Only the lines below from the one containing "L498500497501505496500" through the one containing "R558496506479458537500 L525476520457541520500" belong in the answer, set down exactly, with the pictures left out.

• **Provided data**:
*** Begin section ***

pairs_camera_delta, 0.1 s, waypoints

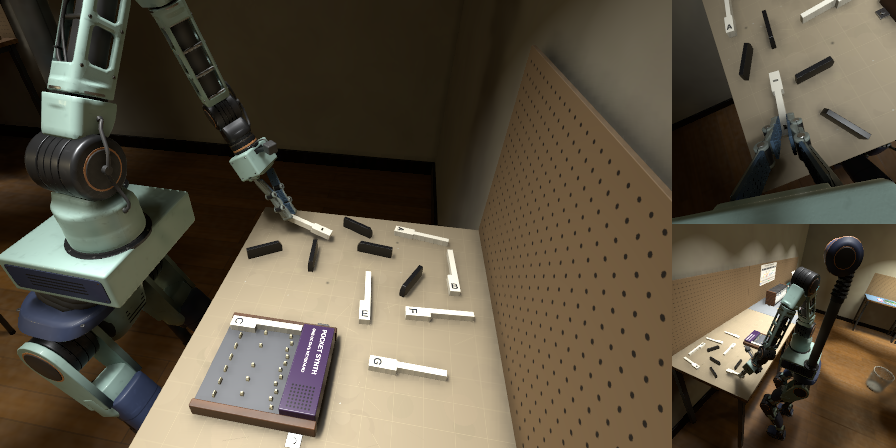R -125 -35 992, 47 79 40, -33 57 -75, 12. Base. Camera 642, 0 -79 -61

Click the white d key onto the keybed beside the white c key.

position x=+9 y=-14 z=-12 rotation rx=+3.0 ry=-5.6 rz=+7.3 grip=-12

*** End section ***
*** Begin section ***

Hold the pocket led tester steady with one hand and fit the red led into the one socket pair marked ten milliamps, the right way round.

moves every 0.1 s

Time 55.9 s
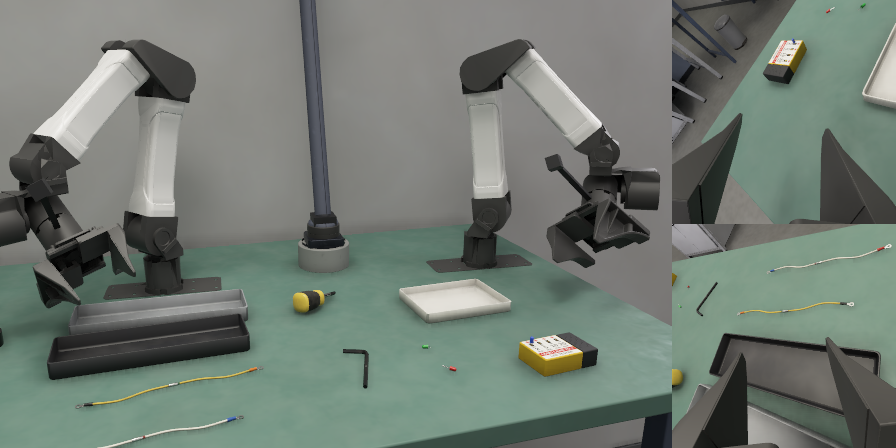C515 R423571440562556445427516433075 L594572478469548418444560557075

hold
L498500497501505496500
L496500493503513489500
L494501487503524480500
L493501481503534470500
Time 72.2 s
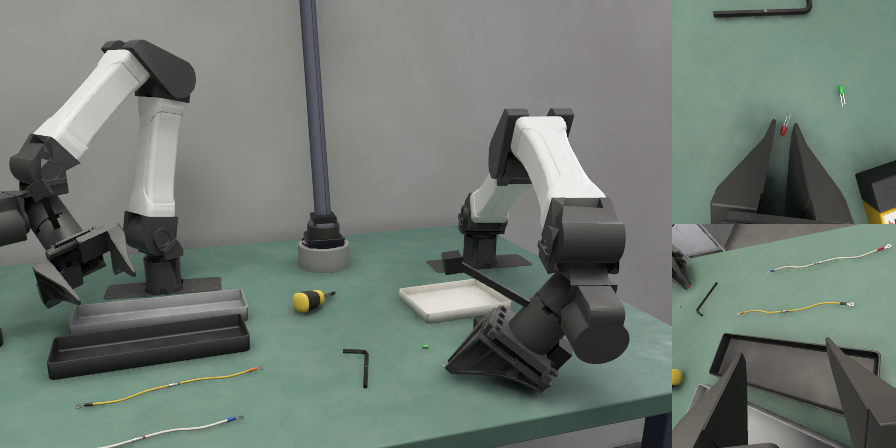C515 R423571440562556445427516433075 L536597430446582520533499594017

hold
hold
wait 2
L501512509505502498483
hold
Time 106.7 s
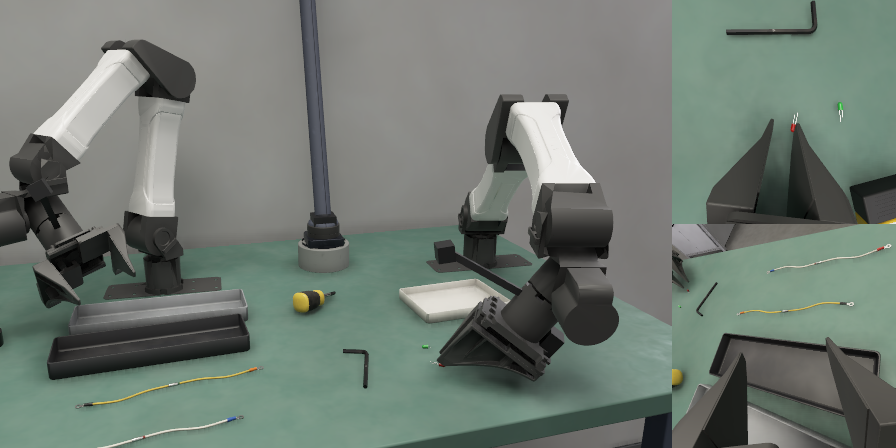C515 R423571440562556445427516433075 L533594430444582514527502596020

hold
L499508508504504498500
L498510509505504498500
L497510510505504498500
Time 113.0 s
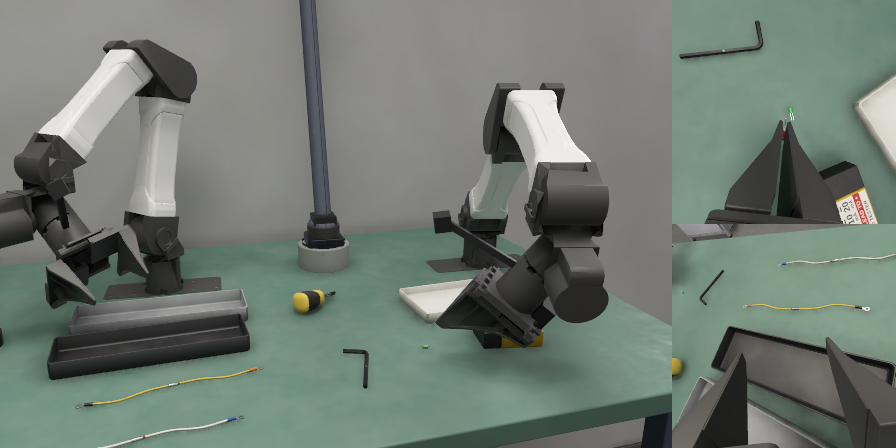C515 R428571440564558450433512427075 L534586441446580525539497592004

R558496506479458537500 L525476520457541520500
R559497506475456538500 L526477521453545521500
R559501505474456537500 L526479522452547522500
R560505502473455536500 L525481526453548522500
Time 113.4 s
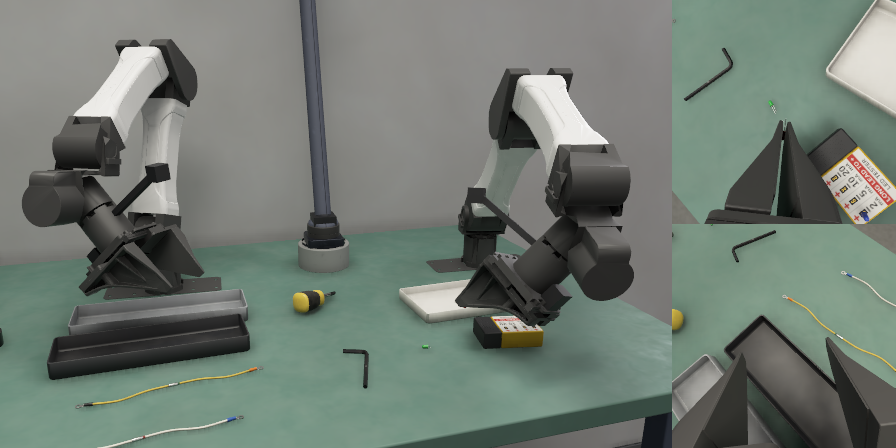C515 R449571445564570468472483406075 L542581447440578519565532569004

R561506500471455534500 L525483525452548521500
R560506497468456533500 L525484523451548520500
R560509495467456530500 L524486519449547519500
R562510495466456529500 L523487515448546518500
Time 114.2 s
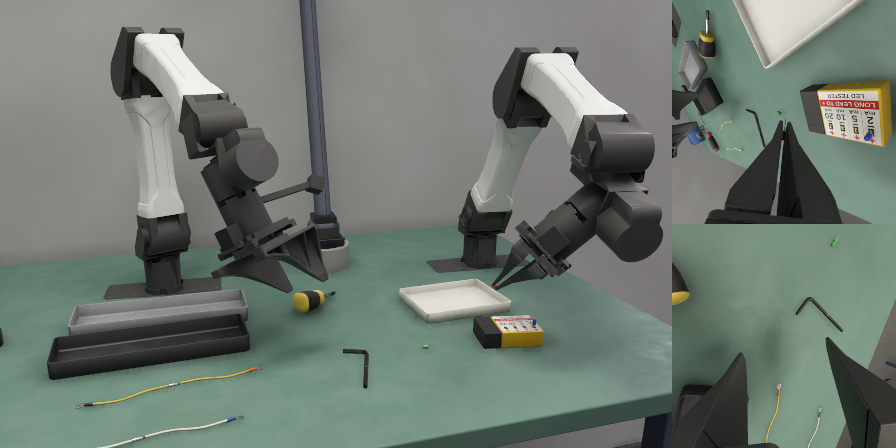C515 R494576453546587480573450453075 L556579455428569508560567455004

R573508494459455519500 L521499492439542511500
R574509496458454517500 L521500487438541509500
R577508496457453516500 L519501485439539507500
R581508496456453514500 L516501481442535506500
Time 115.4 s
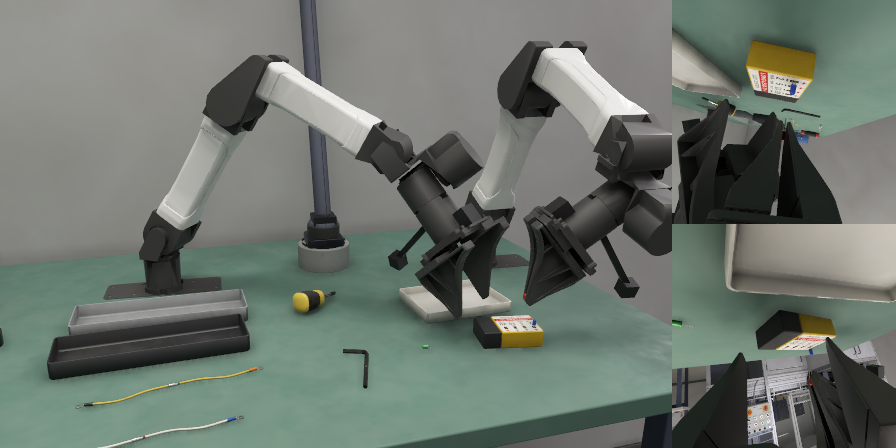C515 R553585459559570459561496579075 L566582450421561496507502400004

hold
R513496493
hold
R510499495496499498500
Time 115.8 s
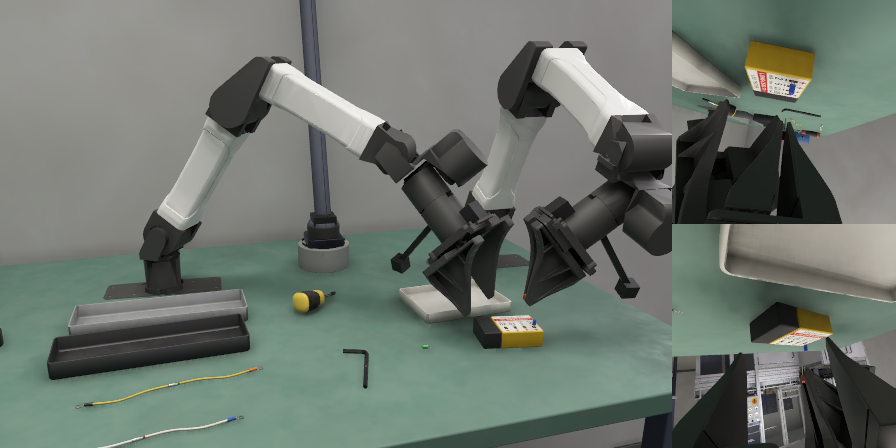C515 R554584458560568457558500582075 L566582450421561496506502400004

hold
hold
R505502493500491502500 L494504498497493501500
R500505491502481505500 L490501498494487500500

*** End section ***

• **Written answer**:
L498500497501505496500
L496500493503513489500
L494501487503524480500
L493501481503534470500
Time 72.2 s
C515 R423571440562556445427516433075 L536597430446582520533499594017

hold
hold
wait 2
L501512509505502498483
hold
Time 106.7 s
C515 R423571440562556445427516433075 L533594430444582514527502596020

hold
L499508508504504498500
L498510509505504498500
L497510510505504498500
Time 113.0 s
C515 R428571440564558450433512427075 L534586441446580525539497592004

R558496506479458537500 L525476520457541520500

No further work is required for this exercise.